A ce moment, un petit coup de bec toqua à la vitre et le père Noël vit le vieil huque, cherchant manifestement à lui dire quelque chose.

 

La dame se précipita pour lui ouvrir.

 

— Bonjour, qui êtes vous ? demanda-t-elle en toute simplicité.

— Il est mon ami ! intervint le père Noël.

— Je viens vous dire au revoir, père Noël, dit le vieil hibou. Votre mission est terminée. La relève des pères Noël est assurée, soyez tranquille. Si vous le désirez, vous pouvez rester parmi les humains puisqu'une personne a pu vous voir avec les yeux de l'amour.
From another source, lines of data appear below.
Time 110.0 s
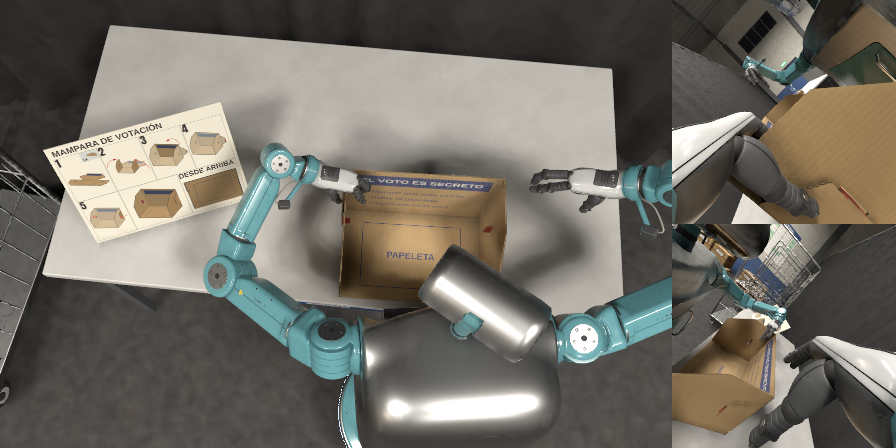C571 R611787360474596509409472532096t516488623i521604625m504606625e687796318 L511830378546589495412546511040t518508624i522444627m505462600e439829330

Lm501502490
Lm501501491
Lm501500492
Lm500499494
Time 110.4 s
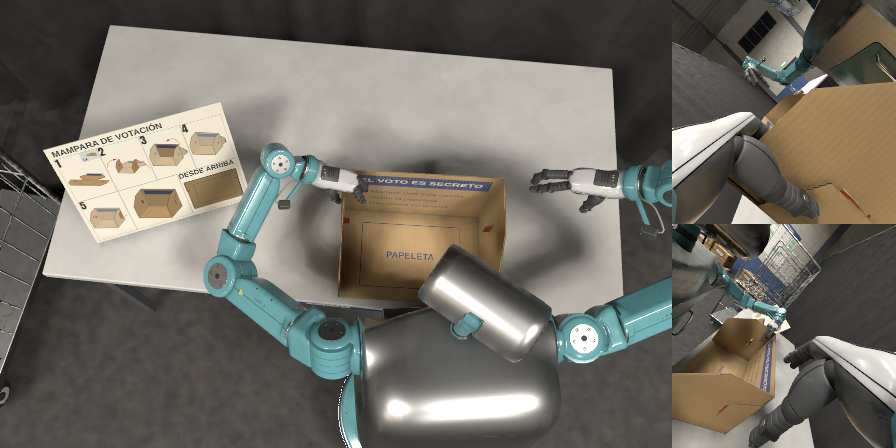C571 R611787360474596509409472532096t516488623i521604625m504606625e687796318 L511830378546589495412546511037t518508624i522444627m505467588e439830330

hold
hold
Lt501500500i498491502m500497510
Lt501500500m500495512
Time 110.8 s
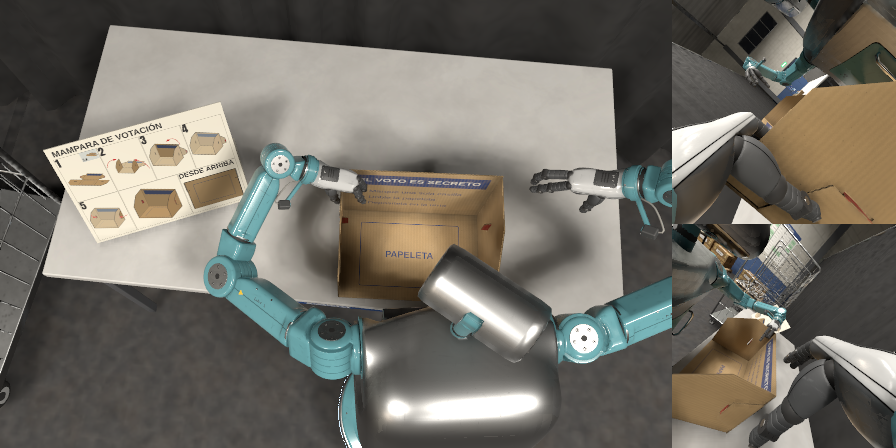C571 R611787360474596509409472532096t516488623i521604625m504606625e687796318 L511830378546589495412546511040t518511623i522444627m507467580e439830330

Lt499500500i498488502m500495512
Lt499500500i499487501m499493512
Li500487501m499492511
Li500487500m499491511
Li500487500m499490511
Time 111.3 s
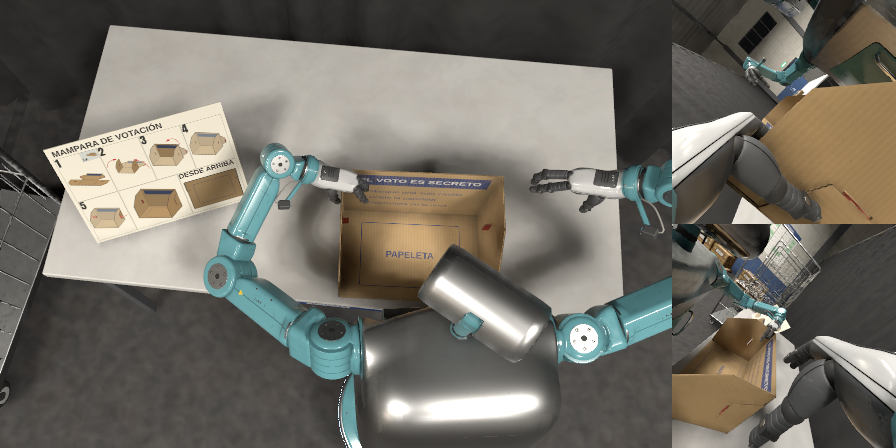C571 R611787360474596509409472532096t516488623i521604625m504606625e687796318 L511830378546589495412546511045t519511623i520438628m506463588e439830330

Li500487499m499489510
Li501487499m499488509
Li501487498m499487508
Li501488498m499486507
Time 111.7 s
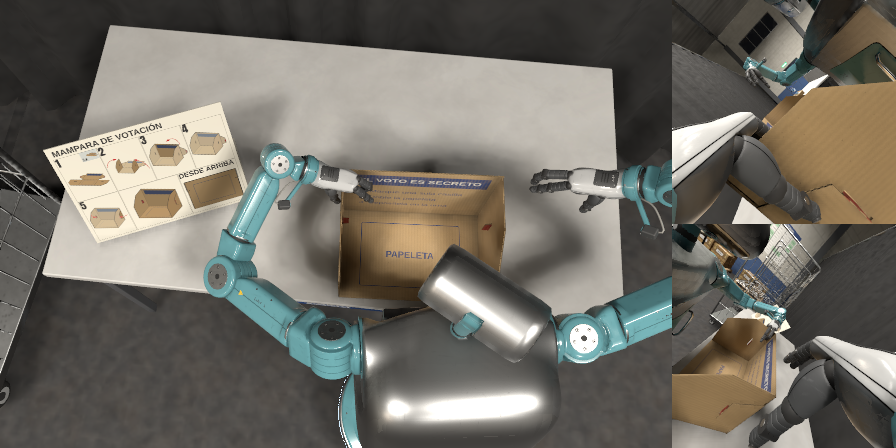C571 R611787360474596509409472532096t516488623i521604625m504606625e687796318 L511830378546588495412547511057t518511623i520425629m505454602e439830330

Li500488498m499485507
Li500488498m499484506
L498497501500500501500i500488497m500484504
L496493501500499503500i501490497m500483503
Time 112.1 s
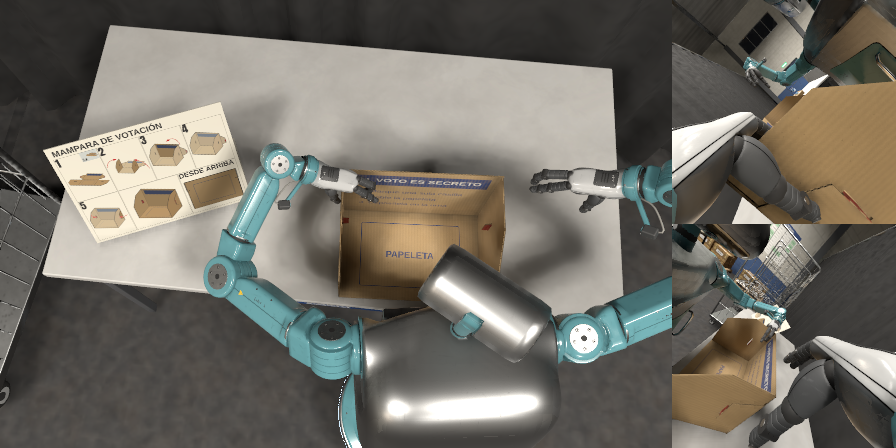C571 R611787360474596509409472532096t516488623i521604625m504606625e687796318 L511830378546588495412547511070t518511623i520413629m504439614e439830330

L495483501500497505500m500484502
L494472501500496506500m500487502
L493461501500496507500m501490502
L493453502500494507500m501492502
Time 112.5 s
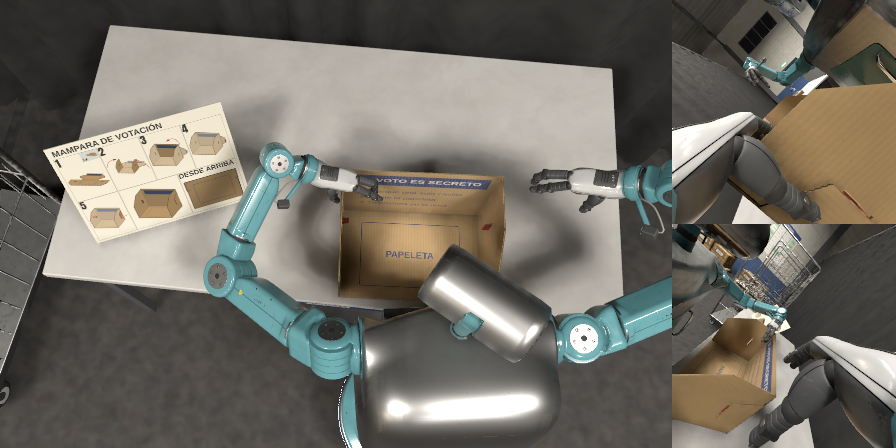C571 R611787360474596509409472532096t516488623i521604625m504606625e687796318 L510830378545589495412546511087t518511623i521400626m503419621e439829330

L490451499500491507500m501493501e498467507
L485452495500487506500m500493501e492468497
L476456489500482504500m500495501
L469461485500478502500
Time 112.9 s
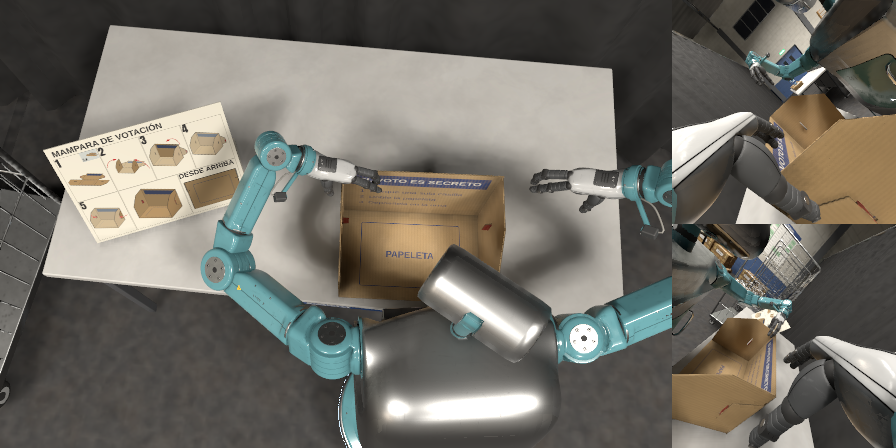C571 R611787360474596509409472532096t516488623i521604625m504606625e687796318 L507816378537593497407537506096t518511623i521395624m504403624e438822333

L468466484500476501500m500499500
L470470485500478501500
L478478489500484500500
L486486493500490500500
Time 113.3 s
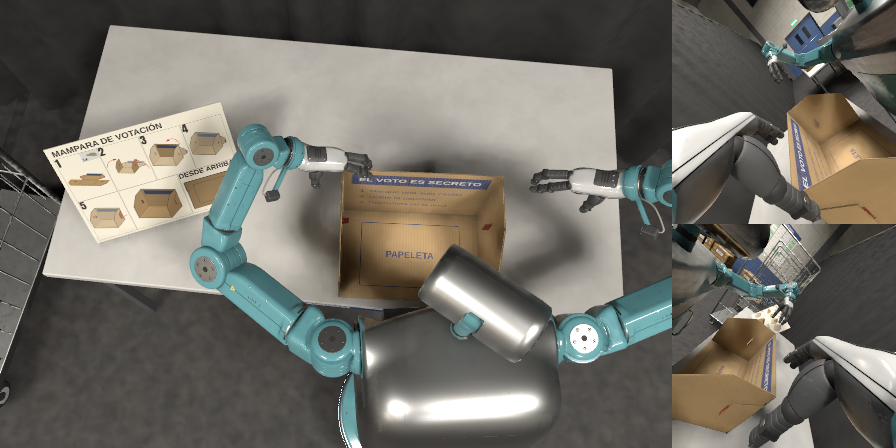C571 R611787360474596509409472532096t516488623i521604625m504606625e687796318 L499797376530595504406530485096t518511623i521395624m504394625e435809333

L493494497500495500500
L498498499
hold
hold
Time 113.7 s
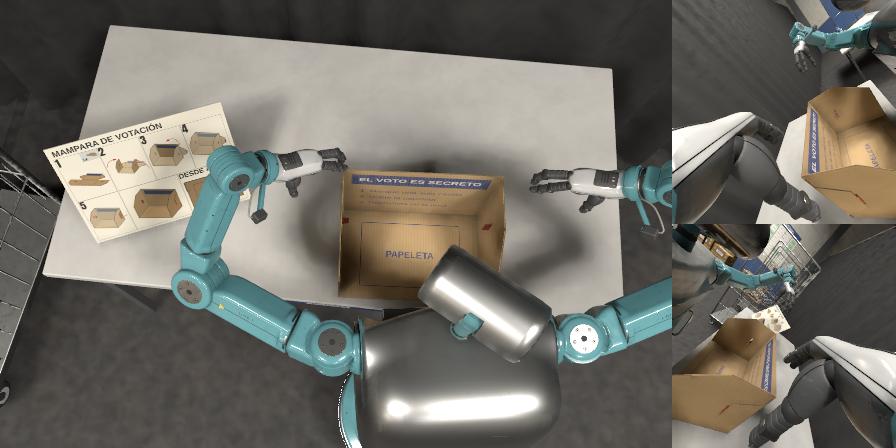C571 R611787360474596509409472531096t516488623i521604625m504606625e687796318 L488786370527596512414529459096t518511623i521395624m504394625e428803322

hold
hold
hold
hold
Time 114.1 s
— Les yeux de l'amour ? répéta, tout étonné, le père Noël.

 

La vieille dame rougit très fort tandis que les deux amis se tournaient vers elles.

 

C'est alors que le père Noël chercha du regard l'ozalid. Celui-ci avait disparu.

— Mais où est l'ozalid ? demanda le père Noël à la dame. Où est la pierre que je vous ai apportée, celle que vous aviez demandée pour croire à nouveau au père Noël et en la vie ?

— Quelle pierre ? interrogea la vieille dame.

 

Devant le visible et sincère étonnement de celle-ci, le père Noël fixa intensément l'huque, qui prit aussitôt un air gêné et coquin :

 

— Mais oui, quel ozalid ?... Je ne vois vraiment pas de quoi vous voulez parler ! scanda plusieurs fois le vieil hibou, en s'envolant dans un petit rire.